Eligibility criteria

Studies that met all of the following inclusion criteria were included in our meta-analysis: 1) patient: eligible patients were diagnosed with a solid cancer and treated with ICIs alone (PD-1, PD-L1, or CTLA-4 inhibitors) or in combination with systemic chemotherapy, whereas patients treated with ICIs alongside loco-regional therapy were excluded; 2) intervention: ATBs were administered before and/or after the initiation of ICI therapy, irrespective of the duration and dosage; 3) comparison: the control group did not receive treatment with ATBs; 4) outcome: the two primary outcomes were OS and PFS, and the outcome measures could be extracted. Furthermore, if there were several eligible duplicated studies identified, the most recent study was included in the meta-analysis.

Data extraction

The data from the included studies was independently reviewed and extracted by two authors (Xuan-Zhang Huang and Peng Gao). The following data were extracted from each included study: first author, publication year and country, study design, cancer type, definition of ATB use, type of ICI drug, sample size, age, and outcome measures. Any problems with the data extraction were resolved by discussion.

Statistical analysis

This meta-analysis was performed in accordance with the Preferred Reporting Items for Systematic Reviews and Meta-analyses (PRISMA) statement (Supplementary File 1).[36] The primary outcome was OS and secondary outcome was PFS, and the association between ATB use and ICI efficacy was measured by HR with the corresponding 95% CI. The overall analysis was conducted by including all studies, and subgroup analyses were conducted based on the time of ATB use, cancer type, sample size, type of ICI drug, publication country, and study type.

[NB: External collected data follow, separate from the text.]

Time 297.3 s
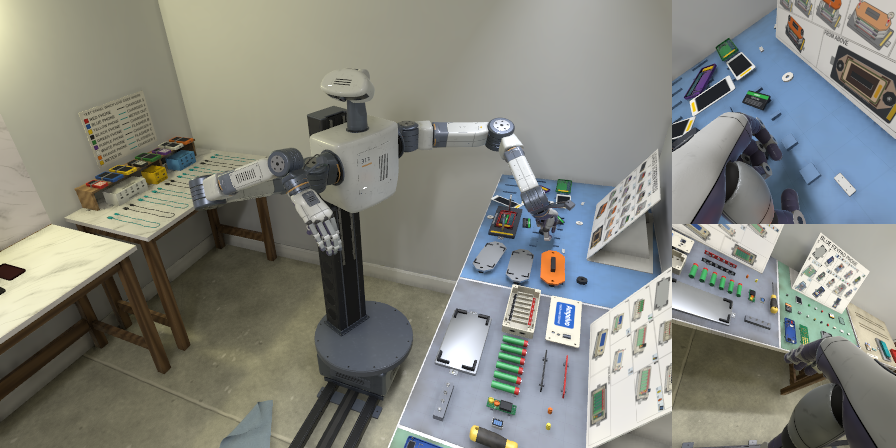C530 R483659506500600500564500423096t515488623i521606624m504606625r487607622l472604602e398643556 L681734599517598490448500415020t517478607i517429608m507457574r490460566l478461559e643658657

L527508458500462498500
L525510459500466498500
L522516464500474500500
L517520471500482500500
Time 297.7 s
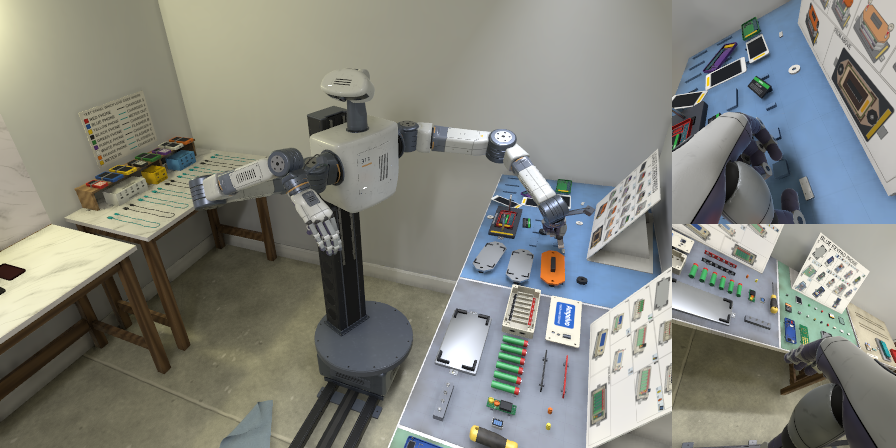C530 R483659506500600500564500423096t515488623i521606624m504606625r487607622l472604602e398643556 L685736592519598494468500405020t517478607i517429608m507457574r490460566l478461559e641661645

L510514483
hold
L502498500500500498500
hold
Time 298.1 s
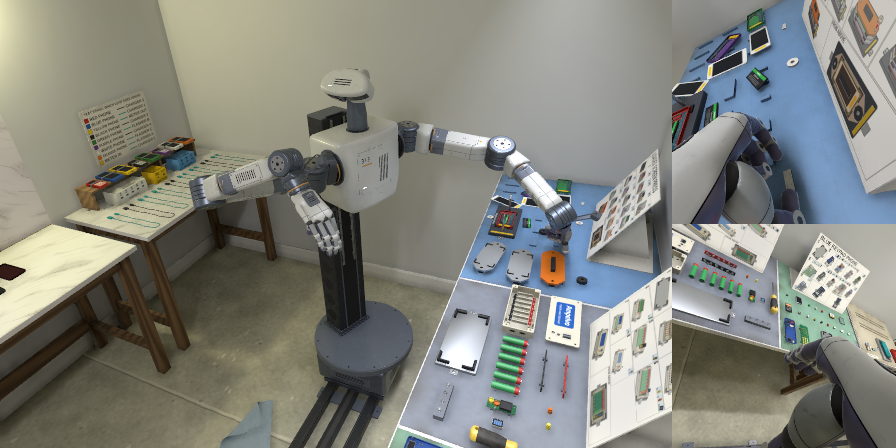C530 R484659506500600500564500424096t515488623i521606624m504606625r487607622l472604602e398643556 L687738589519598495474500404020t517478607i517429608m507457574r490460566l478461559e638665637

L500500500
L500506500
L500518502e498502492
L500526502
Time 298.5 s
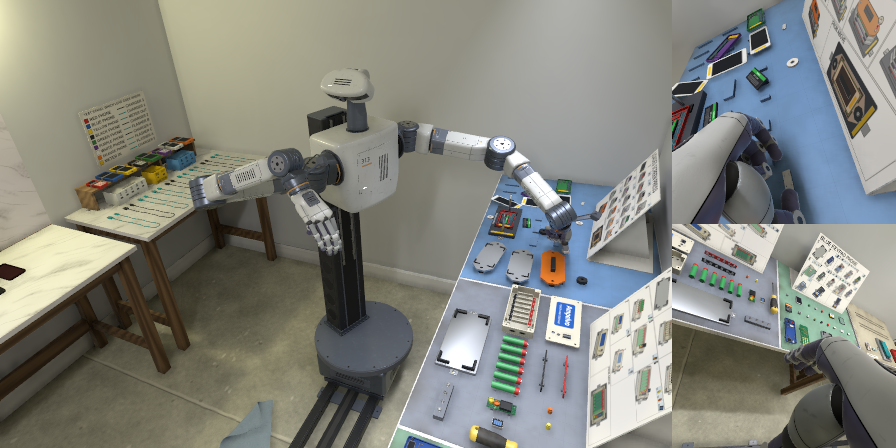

We used I2 statistics and a Cochran Q test to evaluate the heterogeneity among the studies, and the heterogeneity was considered statistically significant when the I2 was greater than 50% and/or a P value less than 0.10. A random effect model was used to pool the HRs if the heterogeneity was significant; otherwise, a fixed effects model was used.[37] Begg’s and Egger’s tests were used to evaluate publication bias, and a trim-and-fill analysis was performed to evaluate the effect of potential publication bias on an outcome if the p value for Begg’s or Egger’s tests was low (i.e., p < .15).[38-40] To assess the bias risk of an individual study on the results and to investigate the stability and consistency of our results, sensitivity analyses were conducted to investigate whether a single study dominated the results by a leave-one-out approach (individually omitting each study).

All statistical analyses were performed using Stata software (Version 12.0, Stata Corporation, College Station, TX, USA). A two-sided P value of < 0.05 was considered statistically significant.